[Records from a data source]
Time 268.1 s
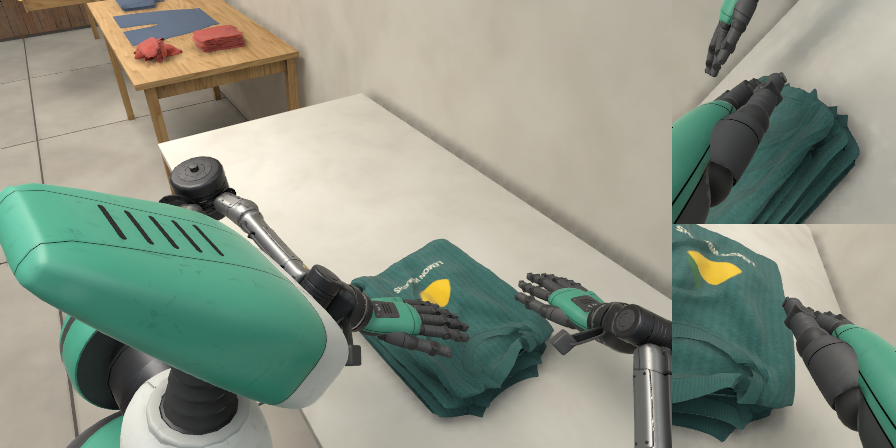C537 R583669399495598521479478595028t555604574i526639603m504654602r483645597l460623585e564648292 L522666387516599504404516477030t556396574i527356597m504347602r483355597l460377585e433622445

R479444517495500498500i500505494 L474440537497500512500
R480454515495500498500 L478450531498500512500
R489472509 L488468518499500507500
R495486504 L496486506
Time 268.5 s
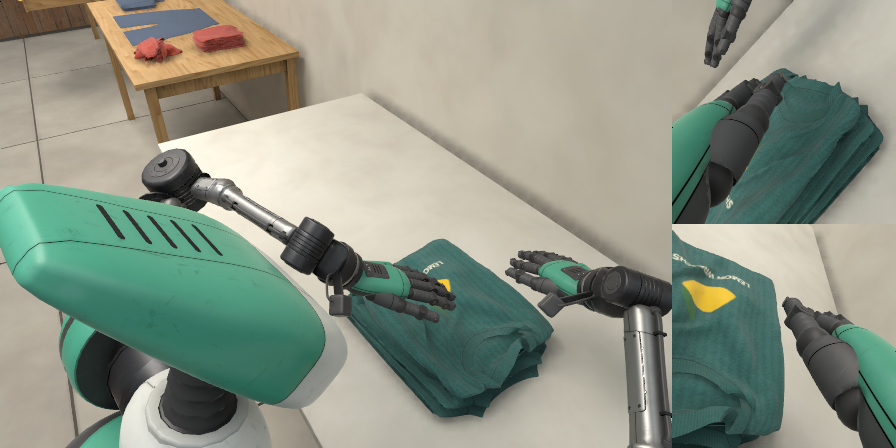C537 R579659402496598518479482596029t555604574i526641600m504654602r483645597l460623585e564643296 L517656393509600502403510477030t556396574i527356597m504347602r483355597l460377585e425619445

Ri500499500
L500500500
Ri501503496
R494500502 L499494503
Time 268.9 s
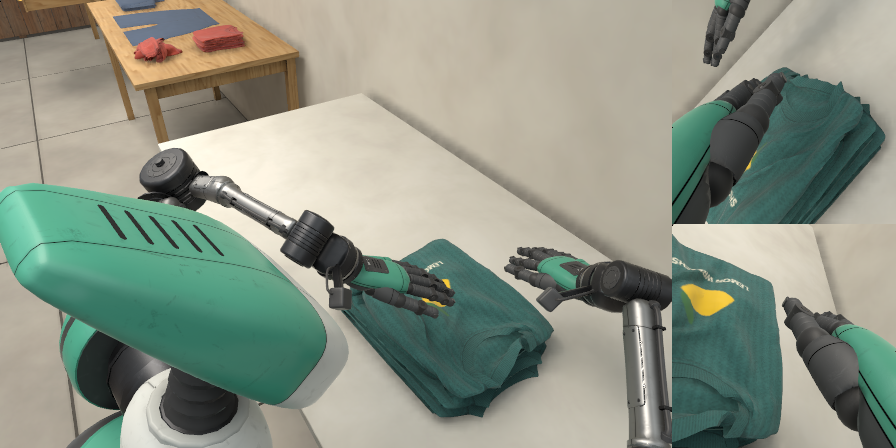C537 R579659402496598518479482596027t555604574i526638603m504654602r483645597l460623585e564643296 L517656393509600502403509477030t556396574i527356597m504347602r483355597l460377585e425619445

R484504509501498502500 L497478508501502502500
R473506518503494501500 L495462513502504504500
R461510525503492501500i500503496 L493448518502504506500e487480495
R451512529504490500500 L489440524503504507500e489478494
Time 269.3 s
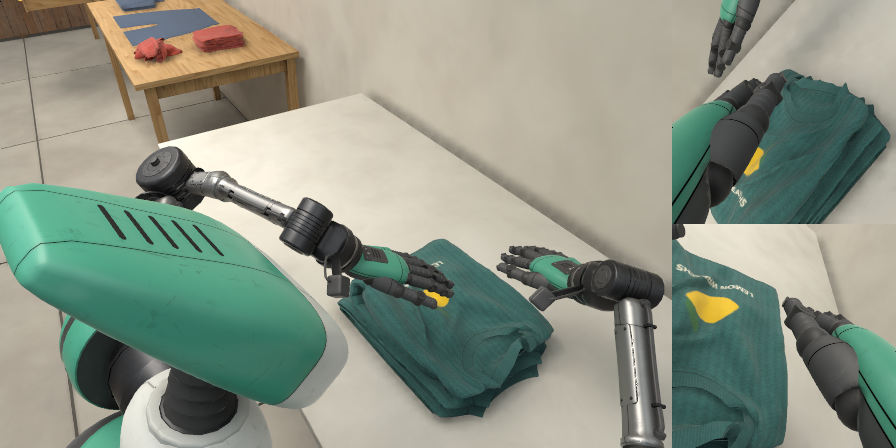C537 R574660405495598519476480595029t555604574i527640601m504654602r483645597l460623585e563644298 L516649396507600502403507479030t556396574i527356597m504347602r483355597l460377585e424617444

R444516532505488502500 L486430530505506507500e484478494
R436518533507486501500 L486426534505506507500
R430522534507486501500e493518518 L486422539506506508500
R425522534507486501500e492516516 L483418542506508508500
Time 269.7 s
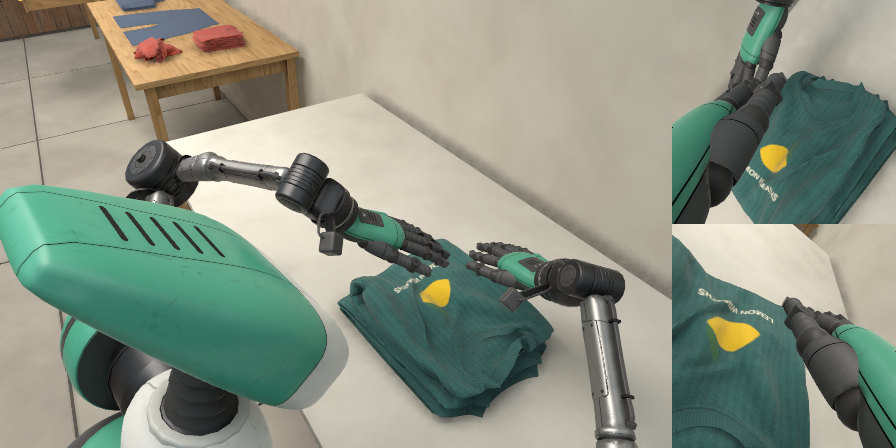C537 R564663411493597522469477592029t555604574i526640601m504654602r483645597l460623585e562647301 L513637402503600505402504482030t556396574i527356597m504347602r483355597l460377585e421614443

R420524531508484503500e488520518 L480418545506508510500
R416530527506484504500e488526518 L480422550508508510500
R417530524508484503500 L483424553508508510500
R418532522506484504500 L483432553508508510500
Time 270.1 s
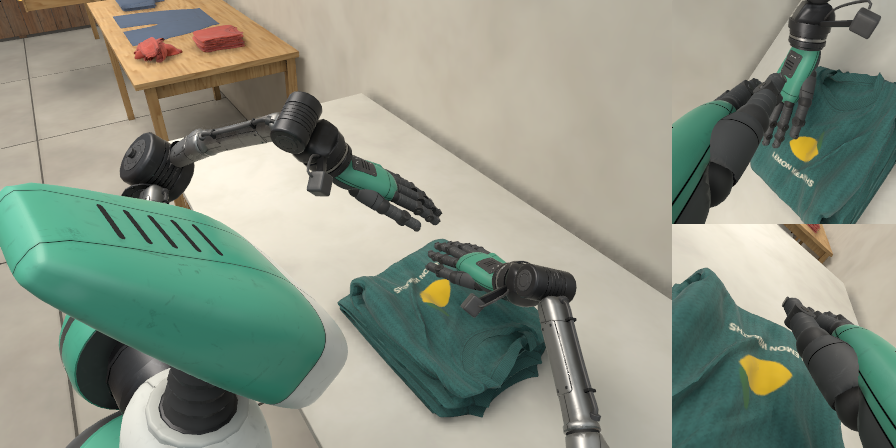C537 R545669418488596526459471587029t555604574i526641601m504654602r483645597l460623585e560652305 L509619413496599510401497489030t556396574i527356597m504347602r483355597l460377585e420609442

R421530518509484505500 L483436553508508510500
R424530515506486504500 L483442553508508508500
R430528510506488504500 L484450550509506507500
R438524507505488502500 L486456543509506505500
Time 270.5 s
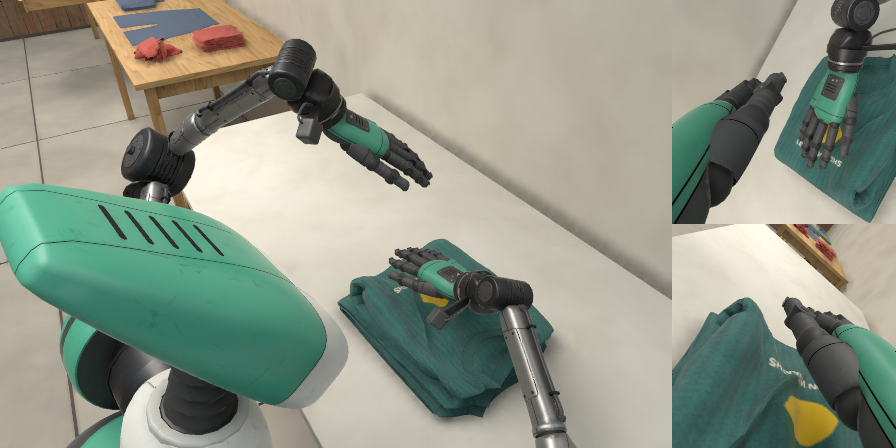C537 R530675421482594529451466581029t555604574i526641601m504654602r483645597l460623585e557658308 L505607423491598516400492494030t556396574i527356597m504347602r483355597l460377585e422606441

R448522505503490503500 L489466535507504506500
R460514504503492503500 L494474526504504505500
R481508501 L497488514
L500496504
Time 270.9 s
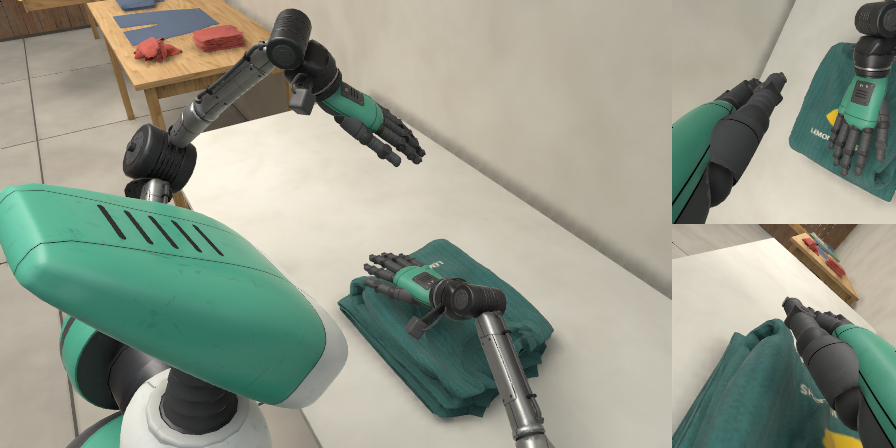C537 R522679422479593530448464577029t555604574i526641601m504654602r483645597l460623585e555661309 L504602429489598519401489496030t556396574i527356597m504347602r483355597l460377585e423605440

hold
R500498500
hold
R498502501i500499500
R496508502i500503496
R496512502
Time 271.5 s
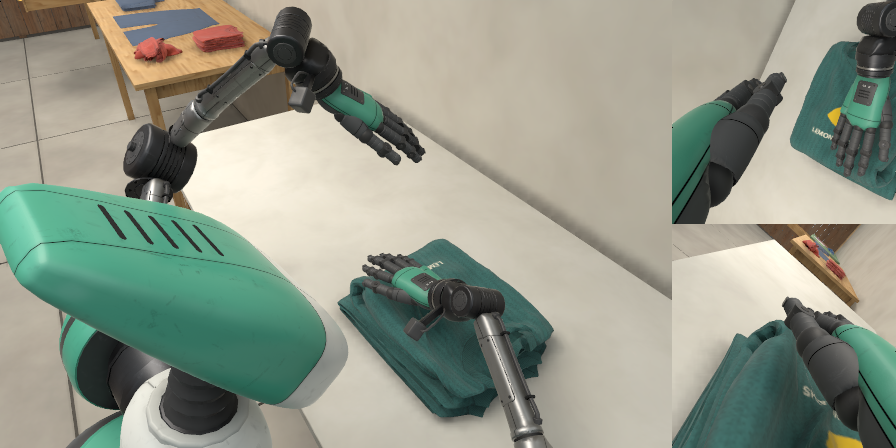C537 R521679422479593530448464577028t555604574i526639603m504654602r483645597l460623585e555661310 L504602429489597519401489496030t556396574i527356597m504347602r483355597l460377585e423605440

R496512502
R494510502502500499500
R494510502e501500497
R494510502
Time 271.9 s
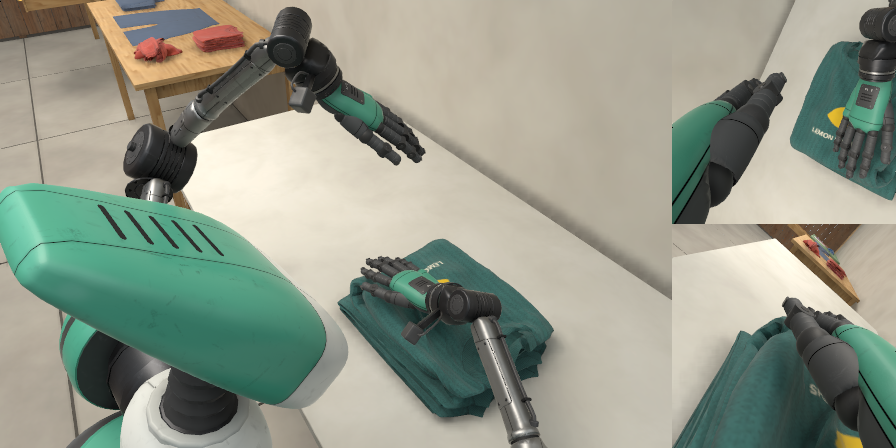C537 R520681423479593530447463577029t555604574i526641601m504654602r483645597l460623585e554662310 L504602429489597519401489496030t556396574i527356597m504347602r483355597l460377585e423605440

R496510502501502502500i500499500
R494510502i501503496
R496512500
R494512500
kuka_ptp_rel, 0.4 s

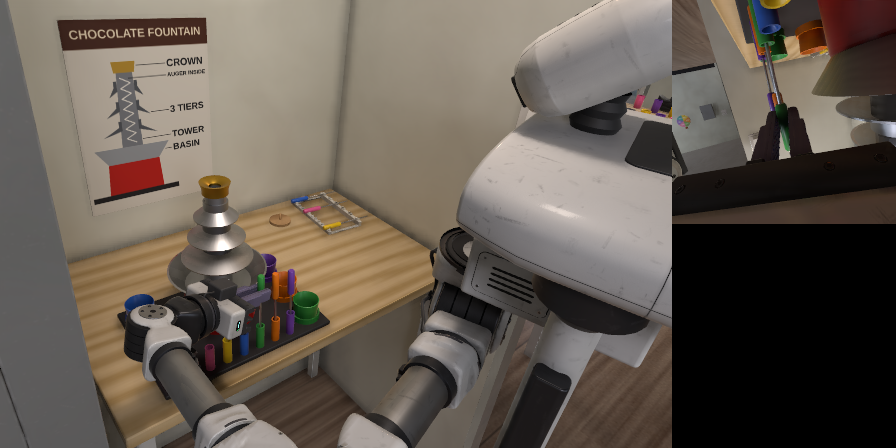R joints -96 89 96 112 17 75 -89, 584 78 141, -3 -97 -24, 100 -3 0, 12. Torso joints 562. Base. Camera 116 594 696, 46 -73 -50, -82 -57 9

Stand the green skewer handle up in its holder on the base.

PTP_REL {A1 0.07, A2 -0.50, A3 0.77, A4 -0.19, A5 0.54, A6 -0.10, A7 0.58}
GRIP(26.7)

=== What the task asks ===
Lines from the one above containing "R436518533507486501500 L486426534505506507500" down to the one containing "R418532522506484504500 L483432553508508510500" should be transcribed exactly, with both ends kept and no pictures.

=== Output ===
R436518533507486501500 L486426534505506507500
R430522534507486501500e493518518 L486422539506506508500
R425522534507486501500e492516516 L483418542506508508500
Time 269.7 s
C537 R564663411493597522469477592029t555604574i526640601m504654602r483645597l460623585e562647301 L513637402503600505402504482030t556396574i527356597m504347602r483355597l460377585e421614443

R420524531508484503500e488520518 L480418545506508510500
R416530527506484504500e488526518 L480422550508508510500
R417530524508484503500 L483424553508508510500
R418532522506484504500 L483432553508508510500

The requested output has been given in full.